Arshad Arslan, Speth Daan R, de Graaf Rob M, Op den Camp Huub J M, Jetten Mike S M, Welte Cornelia U
Department of Microbiology, Institute for Water and Wetland Research, Radboud University Nijmegen, Netherlands.
Front Microbiol. 2015 Dec 18;6:1423. doi: 10.3389/fmicb.2015.01423. eCollection 2015.

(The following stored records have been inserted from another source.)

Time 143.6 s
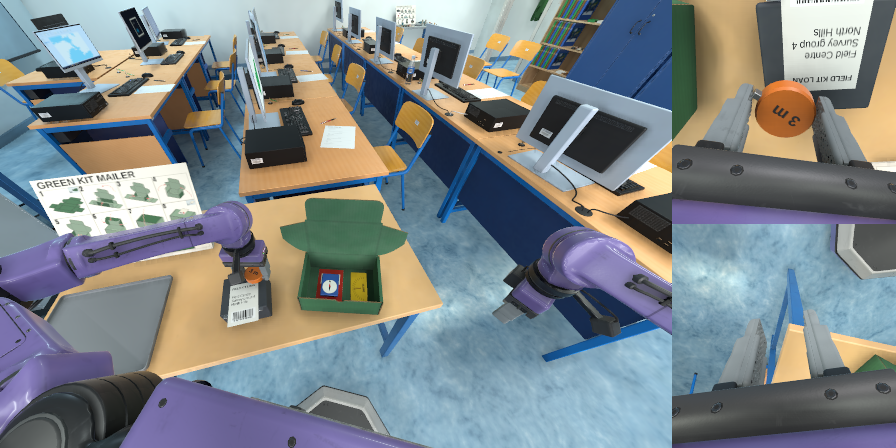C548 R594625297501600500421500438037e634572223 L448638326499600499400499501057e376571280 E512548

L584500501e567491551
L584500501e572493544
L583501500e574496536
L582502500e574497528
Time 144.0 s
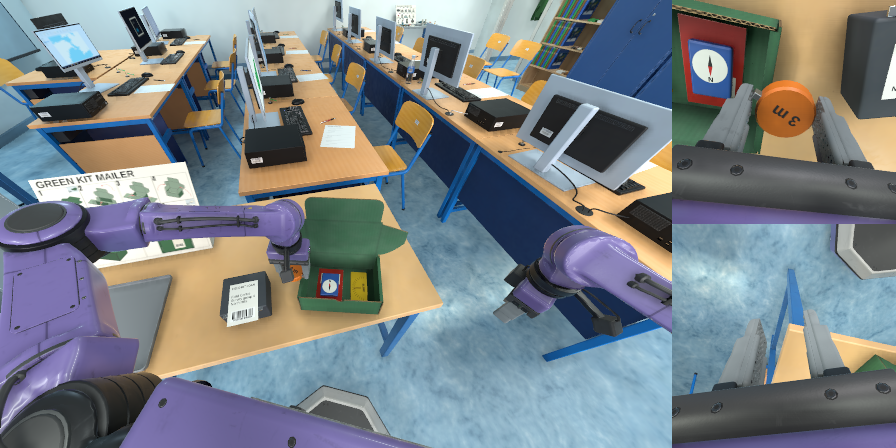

Methane oxidation is an important process to mitigate the emission of the greenhouse gas methane and further exacerbating of climate forcing. Both aerobic and anaerobic microorganisms have been reported to catalyze methane oxidation with only a few possible electron acceptors. Recently, new microorganisms were identified that could couple the oxidation of methane to nitrate or nitrite reduction. Here we investigated such an enrichment culture at the (meta) genomic level to establish a metabolic model of nitrate-driven anaerobic oxidation of methane (nitrate-AOM). Nitrate-AOM is catalyzed by an archaeon closely related to (reverse) methanogens that belongs to the ANME-2d clade, tentatively named Methanoperedens nitroreducens. Methane may be activated by methyl-CoM reductase and subsequently undergo full oxidation to carbon dioxide via reverse methanogenesis. All enzymes of this pathway were present and expressed in the investigated culture. The genome of the archaeal enrichment culture encoded a variety of enzymes involved in an electron transport chain similar to those found in Methanosarcina species with additional features not previously found in methane-converting archaea. Nitrate reduction to nitrite seems to be located in the pseudoperiplasm and may be catalyzed by an unusual Nar-like protein complex. A small part of the resulting nitrite is reduced to ammonium which may be catalyzed by a Nrf-type nitrite reductase. One of the key questions is how electrons from cytoplasmically located reverse methanogenesis reach the nitrate reductase in the pseudoperiplasm. Electron transport in M. nitroreducens probably involves cofactor F420 in the cytoplasm, quinones in the cytoplasmic membrane and cytochrome c in the pseudoperiplasm. The membrane-bound electron transport chain includes F420H2 dehydrogenase and an unusual Rieske/cytochrome b complex. Based on genome and transcriptome studies a tentative model of how central energy metabolism of nitrate-AOM could work is presented and discussed.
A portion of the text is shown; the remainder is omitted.